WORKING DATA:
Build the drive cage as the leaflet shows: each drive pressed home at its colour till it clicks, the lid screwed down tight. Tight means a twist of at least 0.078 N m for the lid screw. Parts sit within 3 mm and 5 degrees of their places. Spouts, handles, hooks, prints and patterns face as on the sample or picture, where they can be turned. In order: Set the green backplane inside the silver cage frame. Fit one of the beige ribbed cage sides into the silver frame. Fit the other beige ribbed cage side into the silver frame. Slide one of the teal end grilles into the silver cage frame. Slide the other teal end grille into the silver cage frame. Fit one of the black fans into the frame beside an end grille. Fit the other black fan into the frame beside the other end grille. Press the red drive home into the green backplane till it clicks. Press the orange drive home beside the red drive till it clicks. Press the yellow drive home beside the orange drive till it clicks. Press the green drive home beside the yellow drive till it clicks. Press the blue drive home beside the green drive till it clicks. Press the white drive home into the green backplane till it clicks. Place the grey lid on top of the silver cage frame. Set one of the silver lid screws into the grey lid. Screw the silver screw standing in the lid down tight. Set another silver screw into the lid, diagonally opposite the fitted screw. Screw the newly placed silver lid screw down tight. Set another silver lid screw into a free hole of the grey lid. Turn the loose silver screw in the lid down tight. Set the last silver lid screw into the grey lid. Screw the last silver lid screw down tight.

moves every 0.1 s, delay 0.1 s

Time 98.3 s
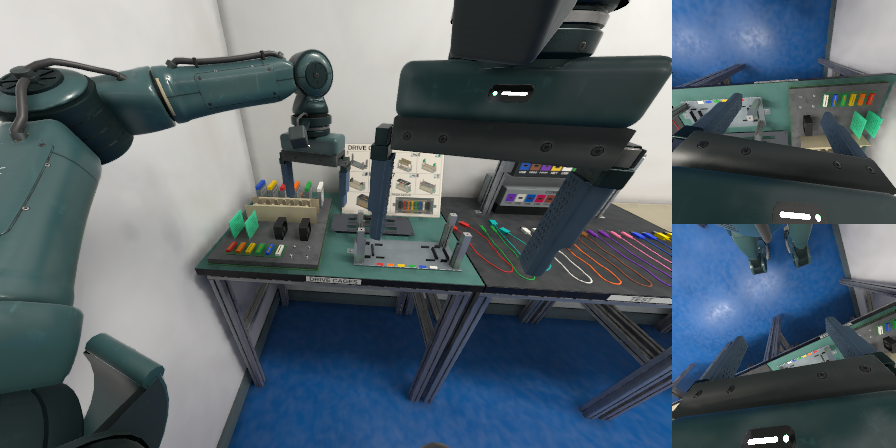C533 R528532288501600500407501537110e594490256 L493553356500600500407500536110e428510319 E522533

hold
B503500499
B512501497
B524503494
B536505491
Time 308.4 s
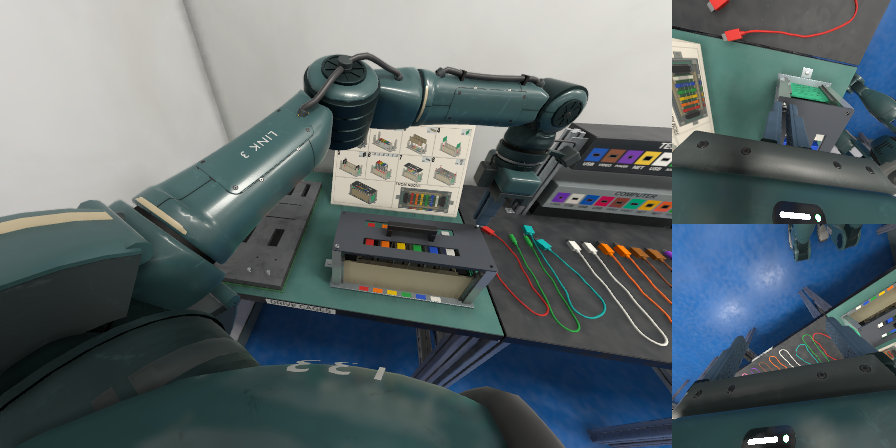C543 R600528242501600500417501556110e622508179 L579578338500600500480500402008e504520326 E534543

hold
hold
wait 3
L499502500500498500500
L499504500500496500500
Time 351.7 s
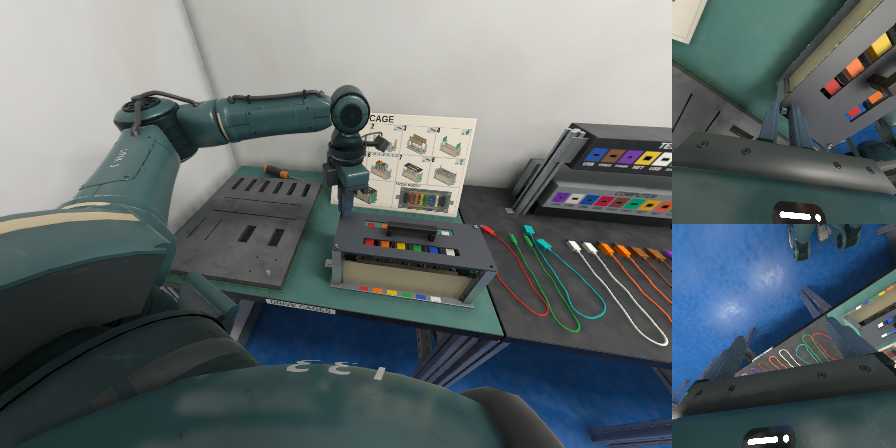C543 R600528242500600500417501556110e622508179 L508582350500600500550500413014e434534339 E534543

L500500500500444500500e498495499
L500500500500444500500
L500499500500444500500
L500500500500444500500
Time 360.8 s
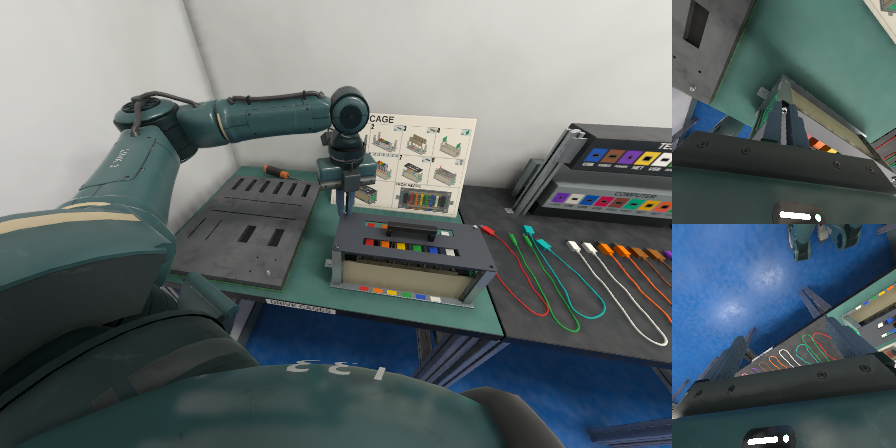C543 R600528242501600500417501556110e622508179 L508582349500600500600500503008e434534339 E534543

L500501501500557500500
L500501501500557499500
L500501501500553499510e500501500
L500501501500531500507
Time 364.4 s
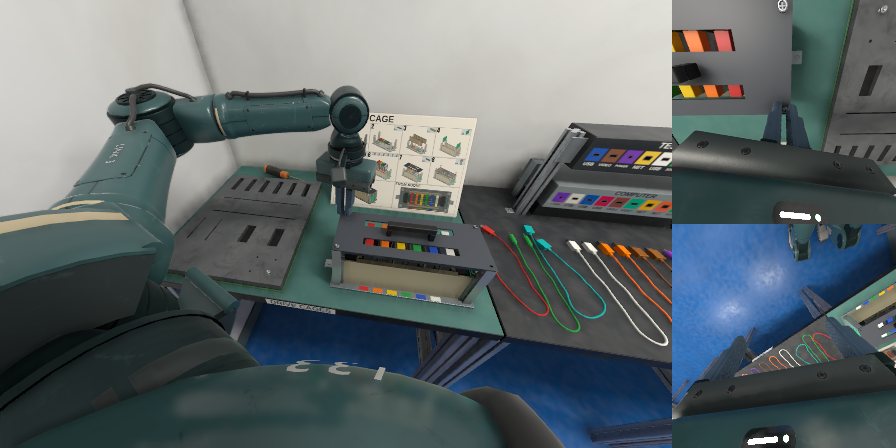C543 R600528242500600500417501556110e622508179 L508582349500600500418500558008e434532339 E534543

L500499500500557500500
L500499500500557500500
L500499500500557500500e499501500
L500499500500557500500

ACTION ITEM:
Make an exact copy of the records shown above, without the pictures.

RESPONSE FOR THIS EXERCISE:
Build the drive cage as the leaflet shows: each drive pressed home at its colour till it clicks, the lid screwed down tight. Tight means a twist of at least 0.078 N m for the lid screw. Parts sit within 3 mm and 5 degrees of their places. Spouts, handles, hooks, prints and patterns face as on the sample or picture, where they can be turned. In order: Set the green backplane inside the silver cage frame. Fit one of the beige ribbed cage sides into the silver frame. Fit the other beige ribbed cage side into the silver frame. Slide one of the teal end grilles into the silver cage frame. Slide the other teal end grille into the silver cage frame. Fit one of the black fans into the frame beside an end grille. Fit the other black fan into the frame beside the other end grille. Press the red drive home into the green backplane till it clicks. Press the orange drive home beside the red drive till it clicks. Press the yellow drive home beside the orange drive till it clicks. Press the green drive home beside the yellow drive till it clicks. Press the blue drive home beside the green drive till it clicks. Press the white drive home into the green backplane till it clicks. Place the grey lid on top of the silver cage frame. Set one of the silver lid screws into the grey lid. Screw the silver screw standing in the lid down tight. Set another silver screw into the lid, diagonally opposite the fitted screw. Screw the newly placed silver lid screw down tight. Set another silver lid screw into a free hole of the grey lid. Turn the loose silver screw in the lid down tight. Set the last silver lid screw into the grey lid. Screw the last silver lid screw down tight.

moves every 0.1 s, delay 0.1 s

Time 98.3 s
C533 R528532288501600500407501537110e594490256 L493553356500600500407500536110e428510319 E522533

hold
B503500499
B512501497
B524503494
B536505491
Time 308.4 s
C543 R600528242501600500417501556110e622508179 L579578338500600500480500402008e504520326 E534543

hold
hold
wait 3
L499502500500498500500
L499504500500496500500
Time 351.7 s
C543 R600528242500600500417501556110e622508179 L508582350500600500550500413014e434534339 E534543

L500500500500444500500e498495499
L500500500500444500500
L500499500500444500500
L500500500500444500500
Time 360.8 s
C543 R600528242501600500417501556110e622508179 L508582349500600500600500503008e434534339 E534543

L500501501500557500500
L500501501500557499500
L500501501500553499510e500501500
L500501501500531500507
Time 364.4 s
C543 R600528242500600500417501556110e622508179 L508582349500600500418500558008e434532339 E534543

L500499500500557500500
L500499500500557500500
L500499500500557500500e499501500
L500499500500557500500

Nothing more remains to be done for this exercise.